Almanya’da sınır dışı edilen kişiler arasında çocuk ve gençlerin oranının endişe verici düzeyde olduğu resmi verilerle bir kez daha ortaya kondu. Federal İçişleri Bakanlığı’nın parlamenterlerin yazılı soru önergesine verdiği yanıta göre, 2024 yılında Almanya’dan toplam 20 bin 084 kişi sınır dışı edildi. Bu kişilerin 2 bin 316’sı, yani %11,5’i, 6 ila 18 yaş aralığındaki çocuk ve gençlerden oluşuyor. Bu oran, sınır dışı edilen her 10 kişiden birinin çocuk olduğu anlamına geliyor.

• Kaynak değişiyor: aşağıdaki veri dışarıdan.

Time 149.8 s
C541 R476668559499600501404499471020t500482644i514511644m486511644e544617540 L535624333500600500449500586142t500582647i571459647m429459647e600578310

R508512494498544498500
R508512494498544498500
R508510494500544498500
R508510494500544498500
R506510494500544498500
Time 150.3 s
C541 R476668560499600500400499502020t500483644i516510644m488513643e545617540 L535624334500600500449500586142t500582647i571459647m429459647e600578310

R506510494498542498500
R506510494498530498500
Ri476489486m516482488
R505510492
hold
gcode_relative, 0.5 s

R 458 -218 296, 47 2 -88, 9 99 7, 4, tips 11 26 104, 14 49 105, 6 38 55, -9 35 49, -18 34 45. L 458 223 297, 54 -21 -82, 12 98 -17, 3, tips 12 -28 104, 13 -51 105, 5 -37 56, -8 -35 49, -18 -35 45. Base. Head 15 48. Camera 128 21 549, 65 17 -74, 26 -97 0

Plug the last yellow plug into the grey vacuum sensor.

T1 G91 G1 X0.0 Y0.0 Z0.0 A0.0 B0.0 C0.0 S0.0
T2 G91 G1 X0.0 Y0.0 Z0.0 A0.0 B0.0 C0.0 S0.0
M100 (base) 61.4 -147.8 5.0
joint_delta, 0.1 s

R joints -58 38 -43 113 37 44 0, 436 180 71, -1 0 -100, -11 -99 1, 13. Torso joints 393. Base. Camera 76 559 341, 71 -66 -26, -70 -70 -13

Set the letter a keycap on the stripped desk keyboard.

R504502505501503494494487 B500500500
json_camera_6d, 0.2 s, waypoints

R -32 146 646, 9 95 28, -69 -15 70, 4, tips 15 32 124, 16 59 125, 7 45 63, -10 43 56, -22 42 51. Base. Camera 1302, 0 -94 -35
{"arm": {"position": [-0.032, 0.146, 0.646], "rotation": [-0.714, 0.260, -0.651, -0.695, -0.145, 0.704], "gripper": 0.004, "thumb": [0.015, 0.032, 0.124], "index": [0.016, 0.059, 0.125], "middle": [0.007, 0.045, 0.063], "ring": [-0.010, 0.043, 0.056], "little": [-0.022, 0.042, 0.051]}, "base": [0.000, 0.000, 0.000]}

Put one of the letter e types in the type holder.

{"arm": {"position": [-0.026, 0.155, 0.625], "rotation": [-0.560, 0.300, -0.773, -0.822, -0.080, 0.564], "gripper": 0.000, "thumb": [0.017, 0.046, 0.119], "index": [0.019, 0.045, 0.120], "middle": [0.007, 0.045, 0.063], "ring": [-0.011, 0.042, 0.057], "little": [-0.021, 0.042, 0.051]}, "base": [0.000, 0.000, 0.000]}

İlk altı ayda da durum benzer bir görünüm arz ediyor. 2025’in ilk yarısında 11.807 kişi sınır dışı edilirken, aralarında 1345 çocuk ve genç vardı. Bu da yaklaşık %11,3–11,4 oranına denk geliyor. Bu oranların 2022’den beri istikrarlı biçimde yüzde 11’in üzerinde seyretmesi dikkat çekici. Ancak kaynakların açıkladığı üzere, toplam deportasyon sayısında ciddi bir artış da söz konusu: 2022’de 12 bin 945 olan sayı, 2023’te 16 bin 430’a, 2024’te ise 20 bin 084’e yükseldi
Bu artışın arka planında, Federal Meclis’te (Bundestag) kabul edilen ve sınır dışı prosedürlerini önemli ölçüde sıkılaştıran yasal değişiklikler yatıyor. “Sınır Dışı Edilmesi Kolaylaştırma Yasası” olarak bilinen bu düzenlemeler, yetkililere daha geniş yetkiler verdi ve sınır dışı engellerini azalttı. Sınır dışı işlemlerinin fiili uygulaması ise Almanya’da temel olarak eyaletlerin (Bundesländer) sorumluluğunda.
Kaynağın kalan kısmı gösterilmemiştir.